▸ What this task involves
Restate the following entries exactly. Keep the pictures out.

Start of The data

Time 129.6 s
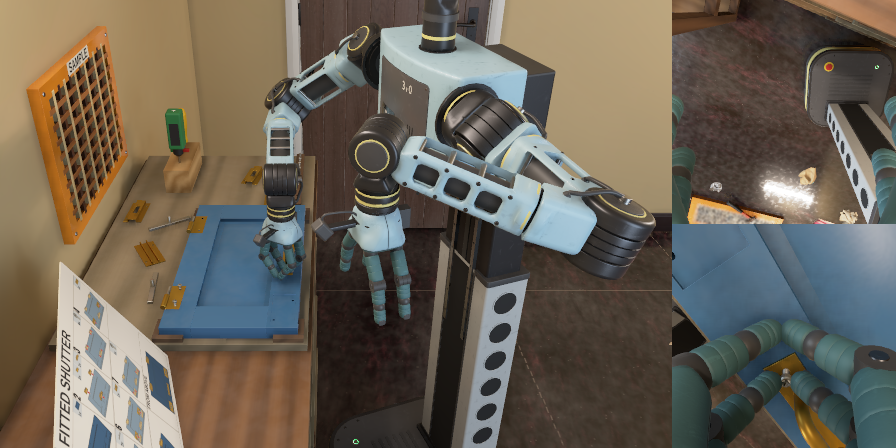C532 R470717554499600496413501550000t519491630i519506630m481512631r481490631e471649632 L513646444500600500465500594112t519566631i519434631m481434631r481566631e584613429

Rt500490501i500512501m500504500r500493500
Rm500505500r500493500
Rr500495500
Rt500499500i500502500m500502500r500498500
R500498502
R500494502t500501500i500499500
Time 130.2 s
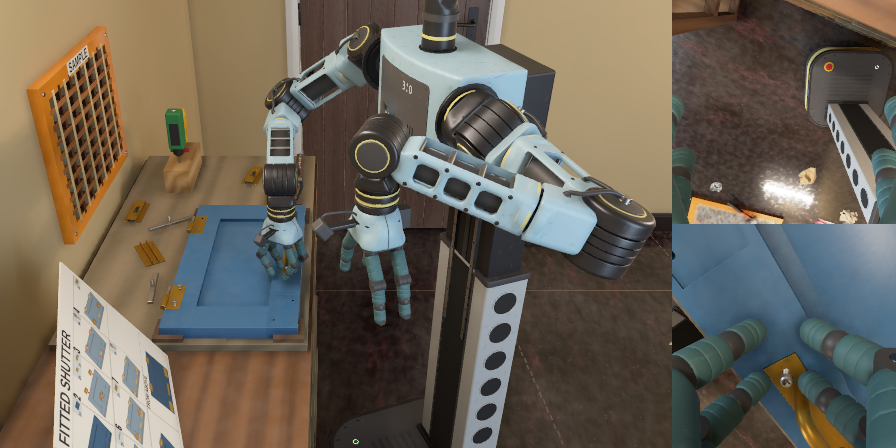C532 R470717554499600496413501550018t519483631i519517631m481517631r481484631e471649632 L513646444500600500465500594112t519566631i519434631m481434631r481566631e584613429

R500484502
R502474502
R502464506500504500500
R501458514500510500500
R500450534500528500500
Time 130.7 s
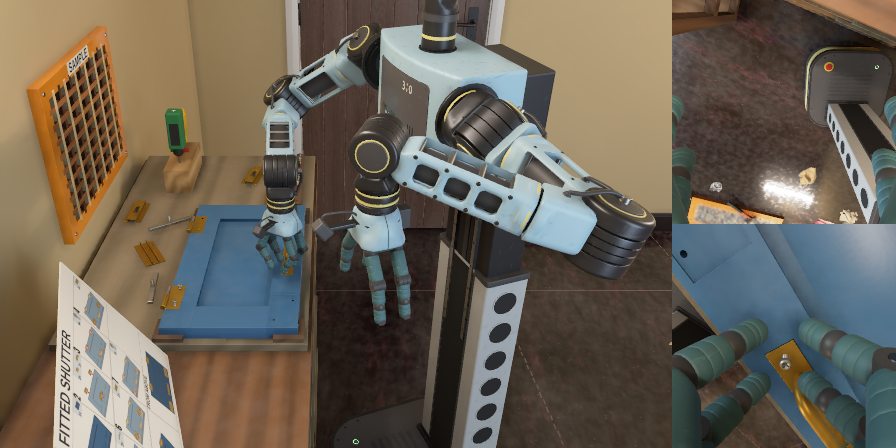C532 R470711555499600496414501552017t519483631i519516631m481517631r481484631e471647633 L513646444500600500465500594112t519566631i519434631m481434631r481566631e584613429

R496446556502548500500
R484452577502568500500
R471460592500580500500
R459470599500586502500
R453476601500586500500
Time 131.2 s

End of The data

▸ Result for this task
Time 129.6 s
C532 R470717554499600496413501550000t519491630i519506630m481512631r481490631e471649632 L513646444500600500465500594112t519566631i519434631m481434631r481566631e584613429

Rt500490501i500512501m500504500r500493500
Rm500505500r500493500
Rr500495500
Rt500499500i500502500m500502500r500498500
R500498502
R500494502t500501500i500499500
Time 130.2 s
C532 R470717554499600496413501550018t519483631i519517631m481517631r481484631e471649632 L513646444500600500465500594112t519566631i519434631m481434631r481566631e584613429

R500484502
R502474502
R502464506500504500500
R501458514500510500500
R500450534500528500500
Time 130.7 s
C532 R470711555499600496414501552017t519483631i519516631m481517631r481484631e471647633 L513646444500600500465500594112t519566631i519434631m481434631r481566631e584613429

R496446556502548500500
R484452577502568500500
R471460592500580500500
R459470599500586502500
R453476601500586500500
Time 131.2 s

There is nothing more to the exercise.